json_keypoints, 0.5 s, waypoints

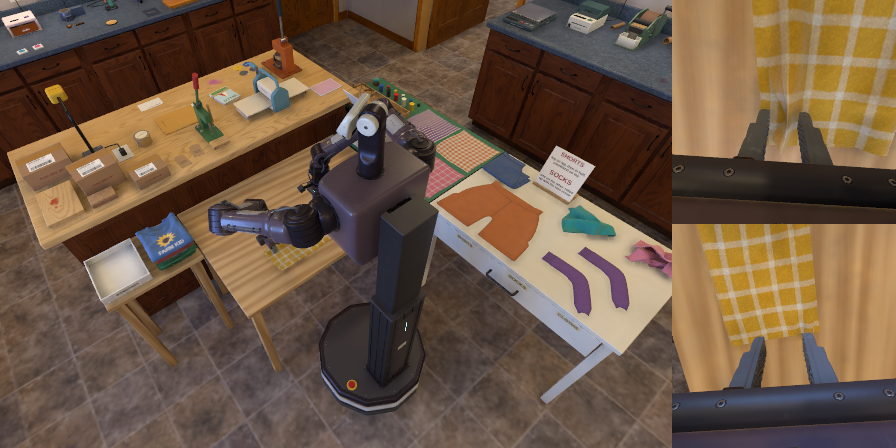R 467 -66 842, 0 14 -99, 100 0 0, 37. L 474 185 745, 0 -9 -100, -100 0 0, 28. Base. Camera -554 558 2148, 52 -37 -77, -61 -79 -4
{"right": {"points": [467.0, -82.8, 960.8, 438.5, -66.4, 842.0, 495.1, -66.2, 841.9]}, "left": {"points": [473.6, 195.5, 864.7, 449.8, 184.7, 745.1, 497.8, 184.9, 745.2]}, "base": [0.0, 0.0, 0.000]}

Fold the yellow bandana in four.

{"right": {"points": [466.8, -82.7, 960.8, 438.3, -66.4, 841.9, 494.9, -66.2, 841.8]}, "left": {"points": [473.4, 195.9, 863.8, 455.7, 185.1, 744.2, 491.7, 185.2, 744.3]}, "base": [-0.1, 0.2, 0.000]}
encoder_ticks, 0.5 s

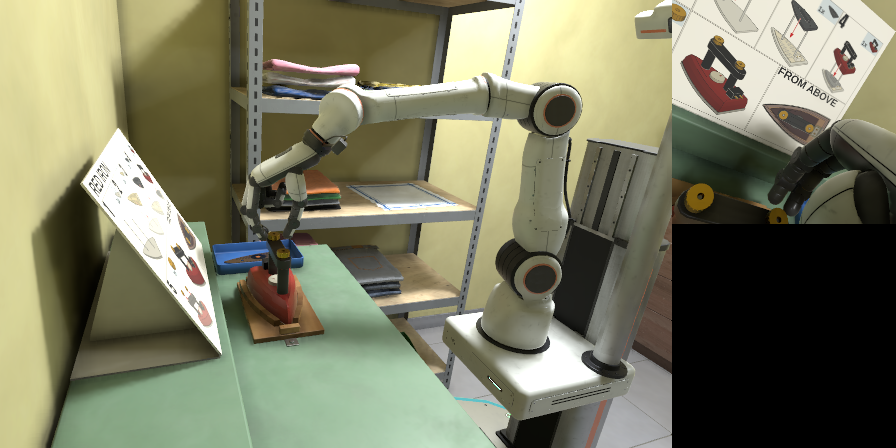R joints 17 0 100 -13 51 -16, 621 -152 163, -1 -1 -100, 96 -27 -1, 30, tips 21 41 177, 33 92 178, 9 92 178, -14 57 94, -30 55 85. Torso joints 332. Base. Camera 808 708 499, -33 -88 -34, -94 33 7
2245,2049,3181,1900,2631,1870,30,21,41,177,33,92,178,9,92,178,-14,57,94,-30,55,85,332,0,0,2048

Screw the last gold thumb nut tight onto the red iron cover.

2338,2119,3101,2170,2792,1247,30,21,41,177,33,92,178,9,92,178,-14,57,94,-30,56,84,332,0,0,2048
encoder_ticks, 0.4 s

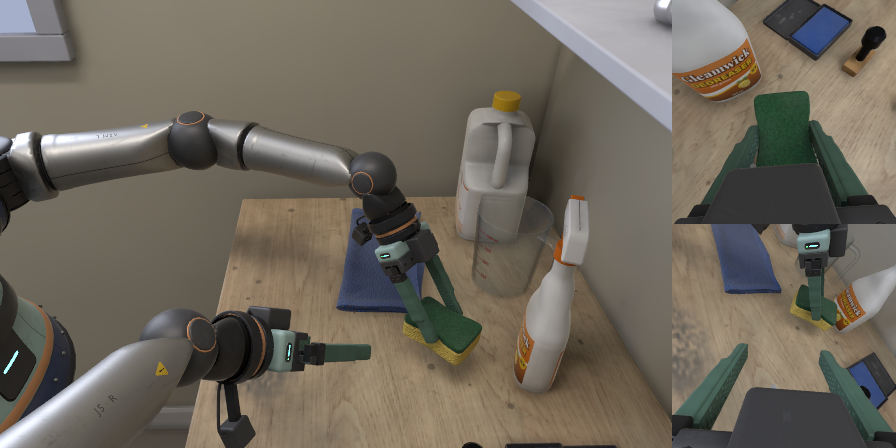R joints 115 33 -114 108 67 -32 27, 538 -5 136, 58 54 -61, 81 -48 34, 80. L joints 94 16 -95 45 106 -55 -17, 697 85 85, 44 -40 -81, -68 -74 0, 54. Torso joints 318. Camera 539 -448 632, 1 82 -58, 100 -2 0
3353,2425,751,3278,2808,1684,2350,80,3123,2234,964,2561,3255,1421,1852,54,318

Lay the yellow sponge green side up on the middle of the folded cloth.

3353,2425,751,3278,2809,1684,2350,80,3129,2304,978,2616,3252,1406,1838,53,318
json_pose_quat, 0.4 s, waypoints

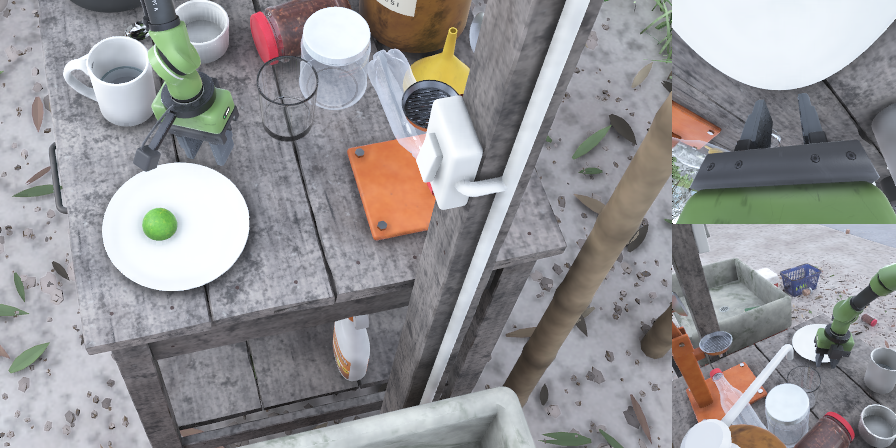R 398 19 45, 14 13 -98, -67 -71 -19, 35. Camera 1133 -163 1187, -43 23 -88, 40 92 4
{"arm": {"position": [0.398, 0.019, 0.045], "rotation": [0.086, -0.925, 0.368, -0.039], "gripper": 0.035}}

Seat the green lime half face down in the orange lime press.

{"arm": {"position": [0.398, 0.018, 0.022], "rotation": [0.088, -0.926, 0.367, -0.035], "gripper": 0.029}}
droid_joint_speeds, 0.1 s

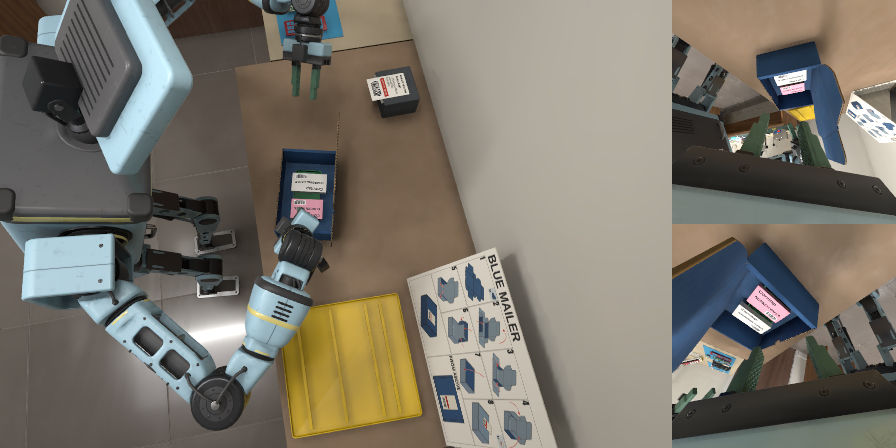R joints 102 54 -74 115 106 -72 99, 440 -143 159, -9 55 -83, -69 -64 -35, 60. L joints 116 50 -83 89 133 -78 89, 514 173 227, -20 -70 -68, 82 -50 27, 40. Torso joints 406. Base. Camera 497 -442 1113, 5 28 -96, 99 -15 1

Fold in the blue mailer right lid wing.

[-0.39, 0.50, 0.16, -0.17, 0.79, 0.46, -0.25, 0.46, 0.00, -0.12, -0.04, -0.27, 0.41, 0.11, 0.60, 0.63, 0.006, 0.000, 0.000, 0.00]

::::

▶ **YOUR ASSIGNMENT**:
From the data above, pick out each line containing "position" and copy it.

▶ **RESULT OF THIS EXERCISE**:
{"arm": {"position": [0.398, 0.019, 0.045], "rotation": [0.086, -0.925, 0.368, -0.039], "gripper": 0.035}}
{"arm": {"position": [0.398, 0.018, 0.022], "rotation": [0.088, -0.926, 0.367, -0.035], "gripper": 0.029}}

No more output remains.